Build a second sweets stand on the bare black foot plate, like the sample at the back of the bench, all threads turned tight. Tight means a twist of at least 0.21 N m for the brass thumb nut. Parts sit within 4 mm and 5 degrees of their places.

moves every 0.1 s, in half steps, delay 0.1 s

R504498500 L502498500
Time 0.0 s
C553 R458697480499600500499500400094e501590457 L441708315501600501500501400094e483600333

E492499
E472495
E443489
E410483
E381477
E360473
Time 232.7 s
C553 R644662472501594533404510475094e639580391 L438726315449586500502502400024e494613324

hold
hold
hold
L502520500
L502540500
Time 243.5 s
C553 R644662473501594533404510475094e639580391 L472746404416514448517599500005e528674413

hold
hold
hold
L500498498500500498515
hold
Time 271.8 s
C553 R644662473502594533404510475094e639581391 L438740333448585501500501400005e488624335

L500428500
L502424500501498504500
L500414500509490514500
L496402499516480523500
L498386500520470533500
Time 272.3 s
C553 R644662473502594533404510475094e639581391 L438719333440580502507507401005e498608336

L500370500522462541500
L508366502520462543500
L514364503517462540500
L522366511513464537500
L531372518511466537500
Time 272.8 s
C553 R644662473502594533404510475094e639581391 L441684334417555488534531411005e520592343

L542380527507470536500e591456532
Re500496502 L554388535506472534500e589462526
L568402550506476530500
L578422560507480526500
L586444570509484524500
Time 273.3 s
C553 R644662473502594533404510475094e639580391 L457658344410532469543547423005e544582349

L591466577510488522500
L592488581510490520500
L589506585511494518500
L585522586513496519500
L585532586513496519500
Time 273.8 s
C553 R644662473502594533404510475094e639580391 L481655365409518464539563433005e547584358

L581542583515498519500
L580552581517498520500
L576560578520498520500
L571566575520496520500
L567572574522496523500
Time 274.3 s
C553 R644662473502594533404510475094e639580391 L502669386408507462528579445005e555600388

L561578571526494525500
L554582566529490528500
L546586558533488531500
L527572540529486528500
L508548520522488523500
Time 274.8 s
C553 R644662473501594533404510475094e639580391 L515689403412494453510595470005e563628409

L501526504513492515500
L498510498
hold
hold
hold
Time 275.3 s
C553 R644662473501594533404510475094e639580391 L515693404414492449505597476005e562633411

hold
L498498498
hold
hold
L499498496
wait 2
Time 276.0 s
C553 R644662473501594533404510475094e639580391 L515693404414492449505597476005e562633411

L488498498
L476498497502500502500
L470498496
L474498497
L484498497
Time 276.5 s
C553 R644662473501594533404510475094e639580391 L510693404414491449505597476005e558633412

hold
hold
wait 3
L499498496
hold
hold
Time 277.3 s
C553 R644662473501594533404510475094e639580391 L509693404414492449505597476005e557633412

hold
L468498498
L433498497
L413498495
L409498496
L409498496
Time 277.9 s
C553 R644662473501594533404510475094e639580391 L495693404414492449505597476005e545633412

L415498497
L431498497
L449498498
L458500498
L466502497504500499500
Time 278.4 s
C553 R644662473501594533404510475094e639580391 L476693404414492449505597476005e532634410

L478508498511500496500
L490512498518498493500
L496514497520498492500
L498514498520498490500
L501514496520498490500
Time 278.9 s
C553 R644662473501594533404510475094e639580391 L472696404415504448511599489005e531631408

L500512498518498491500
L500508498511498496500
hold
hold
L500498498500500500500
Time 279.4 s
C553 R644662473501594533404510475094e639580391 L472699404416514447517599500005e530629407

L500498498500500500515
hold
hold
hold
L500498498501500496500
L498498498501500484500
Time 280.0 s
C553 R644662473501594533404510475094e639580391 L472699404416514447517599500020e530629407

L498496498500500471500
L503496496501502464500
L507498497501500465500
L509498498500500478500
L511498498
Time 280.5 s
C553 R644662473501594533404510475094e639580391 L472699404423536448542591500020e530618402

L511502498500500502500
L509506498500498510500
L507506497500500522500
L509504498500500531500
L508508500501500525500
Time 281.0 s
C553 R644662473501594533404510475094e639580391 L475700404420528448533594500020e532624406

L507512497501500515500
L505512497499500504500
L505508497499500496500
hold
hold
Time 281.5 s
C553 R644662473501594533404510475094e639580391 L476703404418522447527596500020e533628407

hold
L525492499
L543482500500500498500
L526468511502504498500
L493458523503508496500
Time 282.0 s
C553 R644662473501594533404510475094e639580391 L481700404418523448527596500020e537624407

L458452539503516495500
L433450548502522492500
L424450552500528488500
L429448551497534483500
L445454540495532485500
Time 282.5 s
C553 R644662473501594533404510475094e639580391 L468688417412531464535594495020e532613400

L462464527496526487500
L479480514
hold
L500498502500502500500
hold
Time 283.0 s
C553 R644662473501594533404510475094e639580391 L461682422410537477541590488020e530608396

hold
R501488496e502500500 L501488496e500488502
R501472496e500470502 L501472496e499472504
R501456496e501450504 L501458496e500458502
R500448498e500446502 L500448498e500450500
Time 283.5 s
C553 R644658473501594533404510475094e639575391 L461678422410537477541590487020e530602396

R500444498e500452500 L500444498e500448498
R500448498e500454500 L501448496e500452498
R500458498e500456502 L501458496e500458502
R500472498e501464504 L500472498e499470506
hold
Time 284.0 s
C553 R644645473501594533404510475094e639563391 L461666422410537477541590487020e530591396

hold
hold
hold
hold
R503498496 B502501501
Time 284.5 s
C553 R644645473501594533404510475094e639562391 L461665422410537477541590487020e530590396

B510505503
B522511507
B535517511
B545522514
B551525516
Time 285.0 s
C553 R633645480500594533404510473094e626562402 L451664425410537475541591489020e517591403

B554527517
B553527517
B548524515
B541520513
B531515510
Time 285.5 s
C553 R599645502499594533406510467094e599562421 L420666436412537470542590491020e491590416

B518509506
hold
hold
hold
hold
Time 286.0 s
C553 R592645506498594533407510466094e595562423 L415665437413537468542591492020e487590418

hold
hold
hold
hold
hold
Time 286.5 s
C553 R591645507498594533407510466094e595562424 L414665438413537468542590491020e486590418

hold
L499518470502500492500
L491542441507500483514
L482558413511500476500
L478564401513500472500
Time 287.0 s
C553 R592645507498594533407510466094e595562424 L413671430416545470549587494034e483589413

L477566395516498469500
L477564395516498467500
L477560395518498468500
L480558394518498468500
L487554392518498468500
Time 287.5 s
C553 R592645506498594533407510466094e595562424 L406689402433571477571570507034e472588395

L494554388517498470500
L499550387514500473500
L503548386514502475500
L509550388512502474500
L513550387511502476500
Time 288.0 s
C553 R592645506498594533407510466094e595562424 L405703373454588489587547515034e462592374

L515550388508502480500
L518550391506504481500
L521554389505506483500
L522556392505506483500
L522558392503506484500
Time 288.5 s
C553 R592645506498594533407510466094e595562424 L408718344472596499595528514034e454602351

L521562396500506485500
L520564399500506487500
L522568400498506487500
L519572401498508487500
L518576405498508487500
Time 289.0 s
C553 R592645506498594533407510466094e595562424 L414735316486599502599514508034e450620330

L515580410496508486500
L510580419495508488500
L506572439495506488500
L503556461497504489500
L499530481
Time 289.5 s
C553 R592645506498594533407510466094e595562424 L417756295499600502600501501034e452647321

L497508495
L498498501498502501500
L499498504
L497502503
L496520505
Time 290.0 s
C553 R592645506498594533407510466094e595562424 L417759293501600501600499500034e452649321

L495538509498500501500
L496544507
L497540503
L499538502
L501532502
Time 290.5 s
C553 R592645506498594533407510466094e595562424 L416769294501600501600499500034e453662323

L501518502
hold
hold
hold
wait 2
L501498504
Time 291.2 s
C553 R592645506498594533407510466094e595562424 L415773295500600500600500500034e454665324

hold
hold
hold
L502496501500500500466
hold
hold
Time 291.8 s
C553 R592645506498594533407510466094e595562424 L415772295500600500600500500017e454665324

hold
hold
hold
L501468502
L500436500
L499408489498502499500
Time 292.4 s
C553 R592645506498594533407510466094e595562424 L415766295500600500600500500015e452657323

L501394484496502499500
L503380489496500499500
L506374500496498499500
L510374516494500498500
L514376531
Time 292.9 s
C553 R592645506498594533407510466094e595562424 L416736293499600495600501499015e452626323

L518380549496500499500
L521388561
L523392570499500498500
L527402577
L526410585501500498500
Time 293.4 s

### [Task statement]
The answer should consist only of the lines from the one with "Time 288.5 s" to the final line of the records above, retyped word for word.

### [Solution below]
Time 288.5 s
C553 R592645506498594533407510466094e595562424 L408718344472596499595528514034e454602351

L521562396500506485500
L520564399500506487500
L522568400498506487500
L519572401498508487500
L518576405498508487500
Time 289.0 s
C553 R592645506498594533407510466094e595562424 L414735316486599502599514508034e450620330

L515580410496508486500
L510580419495508488500
L506572439495506488500
L503556461497504489500
L499530481
Time 289.5 s
C553 R592645506498594533407510466094e595562424 L417756295499600502600501501034e452647321

L497508495
L498498501498502501500
L499498504
L497502503
L496520505
Time 290.0 s
C553 R592645506498594533407510466094e595562424 L417759293501600501600499500034e452649321

L495538509498500501500
L496544507
L497540503
L499538502
L501532502
Time 290.5 s
C553 R592645506498594533407510466094e595562424 L416769294501600501600499500034e453662323

L501518502
hold
hold
hold
wait 2
L501498504
Time 291.2 s
C553 R592645506498594533407510466094e595562424 L415773295500600500600500500034e454665324

hold
hold
hold
L502496501500500500466
hold
hold
Time 291.8 s
C553 R592645506498594533407510466094e595562424 L415772295500600500600500500017e454665324

hold
hold
hold
L501468502
L500436500
L499408489498502499500
Time 292.4 s
C553 R592645506498594533407510466094e595562424 L415766295500600500600500500015e452657323

L501394484496502499500
L503380489496500499500
L506374500496498499500
L510374516494500498500
L514376531
Time 292.9 s
C553 R592645506498594533407510466094e595562424 L416736293499600495600501499015e452626323

L518380549496500499500
L521388561
L523392570499500498500
L527402577
L526410585501500498500
Time 293.4 s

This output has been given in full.